Behind the scenes, Facebook programmed the algorithm that decides what people see in their news feeds to use the reaction emoji as signals to push more emotional and provocative content — including content likely to make them angry. Starting in 2017, Facebook’s ranking algorithm treated emoji reactions as five times more valuable than “likes,” internal documents reveal. The theory was simple: Posts that prompted lots of reaction emoji tended to keep users more engaged, and keeping users engaged was the key to Facebook’s business.
Facebook’s own researchers were quick to suspect a critical flaw. Favoring “controversial” posts — including those that make users angry — could open “the door to more spam/abuse/clickbait inadvertently,” a staffer, whose name was redacted, wrote in one of the internal documents. A colleague responded, “It’s possible.”
The warning proved prescient. The company’s data scientists confirmed in 2019 that posts that sparked angry reaction emoji were disproportionately likely to include misinformation, toxicity and low-quality news.

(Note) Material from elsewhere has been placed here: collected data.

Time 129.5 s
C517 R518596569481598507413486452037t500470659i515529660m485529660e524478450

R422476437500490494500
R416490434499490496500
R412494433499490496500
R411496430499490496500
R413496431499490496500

That means Facebook for three years systematically amped up some of the worst of its platform, making it more prominent in users’ feeds and spreading it to a much wider audience. The power of the algorithmic promotion undermined the efforts of Facebook’s content moderators and integrity teams, who were fighting an uphill battle against toxic and harmful content.

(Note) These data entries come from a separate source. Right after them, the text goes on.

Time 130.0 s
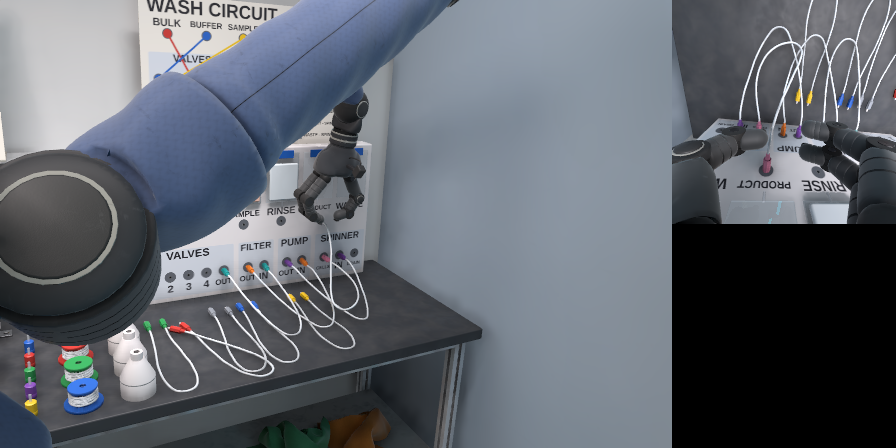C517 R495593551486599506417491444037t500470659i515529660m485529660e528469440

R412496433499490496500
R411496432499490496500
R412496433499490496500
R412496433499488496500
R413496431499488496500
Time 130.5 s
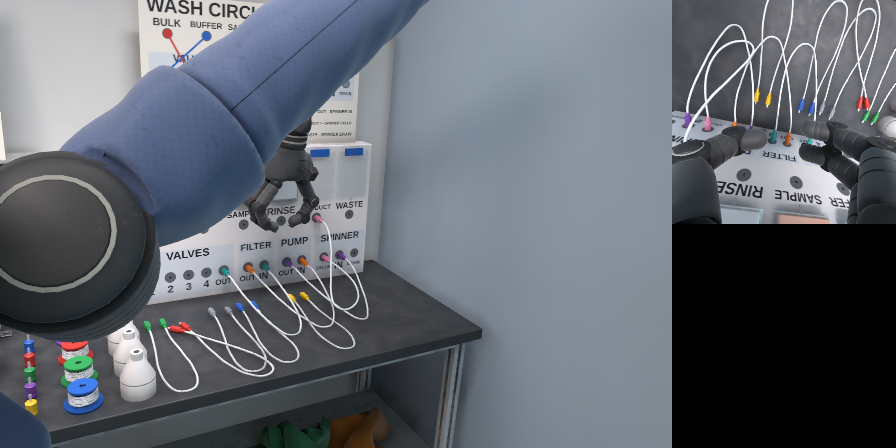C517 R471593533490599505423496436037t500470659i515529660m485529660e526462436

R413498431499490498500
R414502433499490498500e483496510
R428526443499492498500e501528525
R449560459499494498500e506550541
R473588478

The internal debate over the “angry” emoji and the findings about its effects shed light on the highly subjective human judgments that underlie Facebook’s news feed algorithm — the byzantine machine-learning software that decides for billions of people what kinds of posts they’ll see each time they open the app. The deliberations were revealed in disclosures made to the Securities and Exchange Commission and provided to Congress in redacted form by the legal counsel of whistleblower Frances Haugen. The redacted versions were reviewed by a consortium of news organizations, including The Washington Post.
“Anger and hate is the easiest way to grow on Facebook,” Haugen told the British Parliament on Monday.
In several cases, the documents show Facebook employees on its “integrity” teams raising flags about the human costs of specific elements of the ranking system — warnings that executives sometimes heeded and other times seemingly brushed aside. Employees evaluated and debated the importance of anger in society: Anger is a “core human emotion,” one staffer wrote, while another pointed out that anger-generating posts might be essential to protest movements against corrupt regimes.
An algorithm such as Facebook’s, which relies on sophisticated, opaque machine-learning techniques to generate its engagement predictions, “can sound mysterious and menacing,” said Noah Giansiracusa, a math professor at Bentley University in Massachusetts and author of the book “How Algorithms Create and Prevent Fake News.” “But at the end of the day, there’s one number that gets predicted — one output. And a human is deciding what that number is.”
Facebook spokesperson Dani Lever said: “We continue to work to understand what content creates negative experiences, so we can reduce its distribution. This includes content that has a disproportionate amount of angry reactions, for example.”
The weight of the angry reaction is just one of the many levers that Facebook engineers manipulate to shape the flow of information and conversation on the world’s largest social network — one that has been shown to influence everything from users’ emotions to political campaigns to atrocities.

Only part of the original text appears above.